Question

find cotθ, cscθ, and sinθ, where θ is the angle shown in the figure. give exact values, not decimal approximations.

Explanation:

Step1: Find the adjacent side using Pythagorean theorem

Let the adjacent side be $a$. By the Pythagorean theorem $a=\sqrt{6^{2}-5^{2}}=\sqrt{36 - 25}=\sqrt{11}$.

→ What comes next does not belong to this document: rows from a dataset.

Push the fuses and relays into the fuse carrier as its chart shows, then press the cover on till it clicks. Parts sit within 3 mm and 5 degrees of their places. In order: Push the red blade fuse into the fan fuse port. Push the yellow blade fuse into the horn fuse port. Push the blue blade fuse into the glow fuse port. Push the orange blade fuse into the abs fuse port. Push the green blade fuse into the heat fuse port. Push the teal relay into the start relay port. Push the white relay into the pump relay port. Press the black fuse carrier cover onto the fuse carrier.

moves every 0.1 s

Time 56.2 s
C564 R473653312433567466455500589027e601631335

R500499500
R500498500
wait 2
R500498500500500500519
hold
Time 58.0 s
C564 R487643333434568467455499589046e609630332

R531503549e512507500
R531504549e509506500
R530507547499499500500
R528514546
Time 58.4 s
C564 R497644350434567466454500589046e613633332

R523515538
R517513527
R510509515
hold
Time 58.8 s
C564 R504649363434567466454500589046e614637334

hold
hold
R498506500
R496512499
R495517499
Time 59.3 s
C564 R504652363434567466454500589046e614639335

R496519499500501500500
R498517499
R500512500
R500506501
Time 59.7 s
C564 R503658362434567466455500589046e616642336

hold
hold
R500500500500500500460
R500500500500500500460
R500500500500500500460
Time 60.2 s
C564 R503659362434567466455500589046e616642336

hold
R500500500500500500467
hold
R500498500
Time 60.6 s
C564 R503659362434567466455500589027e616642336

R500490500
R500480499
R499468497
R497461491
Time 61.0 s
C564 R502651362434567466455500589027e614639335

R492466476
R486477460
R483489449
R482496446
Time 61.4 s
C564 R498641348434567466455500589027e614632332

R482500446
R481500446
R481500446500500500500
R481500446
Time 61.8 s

Step2: Recall the definitions of trigonometric functions

The sine of an angle $\theta$ in a right - triangle is $\sin\theta=\frac{\text{opposite}}{\text{hypotenuse}}$. Here, $\sin\theta=\frac{5}{6}$.
The cosecant of an angle $\theta$ is $\csc\theta=\frac{1}{\sin\theta}$, so $\csc\theta=\frac{6}{5}$.
The cotangent of an angle $\theta$ is $\cot\theta=\frac{\text{adjacent}}{\text{opposite}}$, so $\cot\theta=\frac{\sqrt{11}}{5}$.

Answer:

$\cot\theta=\frac{\sqrt{11}}{5}$, $\csc\theta=\frac{6}{5}$, $\sin\theta=\frac{5}{6}$